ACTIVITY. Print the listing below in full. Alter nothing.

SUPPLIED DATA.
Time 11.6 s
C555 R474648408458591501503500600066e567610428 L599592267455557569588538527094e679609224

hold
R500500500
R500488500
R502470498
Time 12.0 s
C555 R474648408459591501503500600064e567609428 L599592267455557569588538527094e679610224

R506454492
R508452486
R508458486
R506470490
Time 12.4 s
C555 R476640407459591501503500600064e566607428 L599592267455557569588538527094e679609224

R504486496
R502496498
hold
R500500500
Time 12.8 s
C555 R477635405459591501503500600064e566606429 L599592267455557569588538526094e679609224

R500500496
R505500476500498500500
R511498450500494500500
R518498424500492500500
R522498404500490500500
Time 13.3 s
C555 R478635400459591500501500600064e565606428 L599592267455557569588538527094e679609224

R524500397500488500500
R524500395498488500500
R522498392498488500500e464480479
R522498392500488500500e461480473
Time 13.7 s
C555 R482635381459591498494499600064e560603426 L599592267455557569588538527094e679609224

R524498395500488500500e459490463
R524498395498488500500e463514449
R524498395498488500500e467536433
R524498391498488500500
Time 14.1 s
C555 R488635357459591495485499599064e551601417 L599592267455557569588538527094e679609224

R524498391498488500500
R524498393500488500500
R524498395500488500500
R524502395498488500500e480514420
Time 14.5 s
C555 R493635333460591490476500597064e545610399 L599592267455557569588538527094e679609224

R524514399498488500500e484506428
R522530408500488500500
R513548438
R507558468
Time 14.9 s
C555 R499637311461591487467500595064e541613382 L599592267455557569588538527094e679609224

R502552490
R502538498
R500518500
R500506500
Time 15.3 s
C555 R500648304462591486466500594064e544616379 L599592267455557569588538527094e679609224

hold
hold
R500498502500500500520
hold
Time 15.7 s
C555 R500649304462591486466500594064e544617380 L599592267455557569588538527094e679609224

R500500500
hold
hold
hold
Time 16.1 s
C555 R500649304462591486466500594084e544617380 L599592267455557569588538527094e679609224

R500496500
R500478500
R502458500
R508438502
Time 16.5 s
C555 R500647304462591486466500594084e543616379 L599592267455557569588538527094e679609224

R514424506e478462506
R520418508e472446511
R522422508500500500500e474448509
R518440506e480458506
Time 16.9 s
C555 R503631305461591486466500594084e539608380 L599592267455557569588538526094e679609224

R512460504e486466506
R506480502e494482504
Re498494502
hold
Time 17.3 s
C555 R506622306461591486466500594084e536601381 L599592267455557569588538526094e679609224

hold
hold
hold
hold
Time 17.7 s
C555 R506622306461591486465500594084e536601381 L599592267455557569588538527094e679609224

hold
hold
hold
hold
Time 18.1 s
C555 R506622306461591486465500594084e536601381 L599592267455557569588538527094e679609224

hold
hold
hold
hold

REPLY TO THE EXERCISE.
Time 11.6 s
C555 R474648408458591501503500600066e567610428 L599592267455557569588538527094e679609224

hold
R500500500
R500488500
R502470498
Time 12.0 s
C555 R474648408459591501503500600064e567609428 L599592267455557569588538527094e679610224

R506454492
R508452486
R508458486
R506470490
Time 12.4 s
C555 R476640407459591501503500600064e566607428 L599592267455557569588538527094e679609224

R504486496
R502496498
hold
R500500500
Time 12.8 s
C555 R477635405459591501503500600064e566606429 L599592267455557569588538526094e679609224

R500500496
R505500476500498500500
R511498450500494500500
R518498424500492500500
R522498404500490500500
Time 13.3 s
C555 R478635400459591500501500600064e565606428 L599592267455557569588538527094e679609224

R524500397500488500500
R524500395498488500500
R522498392498488500500e464480479
R522498392500488500500e461480473
Time 13.7 s
C555 R482635381459591498494499600064e560603426 L599592267455557569588538527094e679609224

R524498395500488500500e459490463
R524498395498488500500e463514449
R524498395498488500500e467536433
R524498391498488500500
Time 14.1 s
C555 R488635357459591495485499599064e551601417 L599592267455557569588538527094e679609224

R524498391498488500500
R524498393500488500500
R524498395500488500500
R524502395498488500500e480514420
Time 14.5 s
C555 R493635333460591490476500597064e545610399 L599592267455557569588538527094e679609224

R524514399498488500500e484506428
R522530408500488500500
R513548438
R507558468
Time 14.9 s
C555 R499637311461591487467500595064e541613382 L599592267455557569588538527094e679609224

R502552490
R502538498
R500518500
R500506500
Time 15.3 s
C555 R500648304462591486466500594064e544616379 L599592267455557569588538527094e679609224

hold
hold
R500498502500500500520
hold
Time 15.7 s
C555 R500649304462591486466500594064e544617380 L599592267455557569588538527094e679609224

R500500500
hold
hold
hold
Time 16.1 s
C555 R500649304462591486466500594084e544617380 L599592267455557569588538527094e679609224

R500496500
R500478500
R502458500
R508438502
Time 16.5 s
C555 R500647304462591486466500594084e543616379 L599592267455557569588538527094e679609224

R514424506e478462506
R520418508e472446511
R522422508500500500500e474448509
R518440506e480458506
Time 16.9 s
C555 R503631305461591486466500594084e539608380 L599592267455557569588538526094e679609224

R512460504e486466506
R506480502e494482504
Re498494502
hold
Time 17.3 s
C555 R506622306461591486466500594084e536601381 L599592267455557569588538526094e679609224

hold
hold
hold
hold
Time 17.7 s
C555 R506622306461591486465500594084e536601381 L599592267455557569588538527094e679609224

hold
hold
hold
hold
Time 18.1 s
C555 R506622306461591486465500594084e536601381 L599592267455557569588538527094e679609224

hold
hold
hold
hold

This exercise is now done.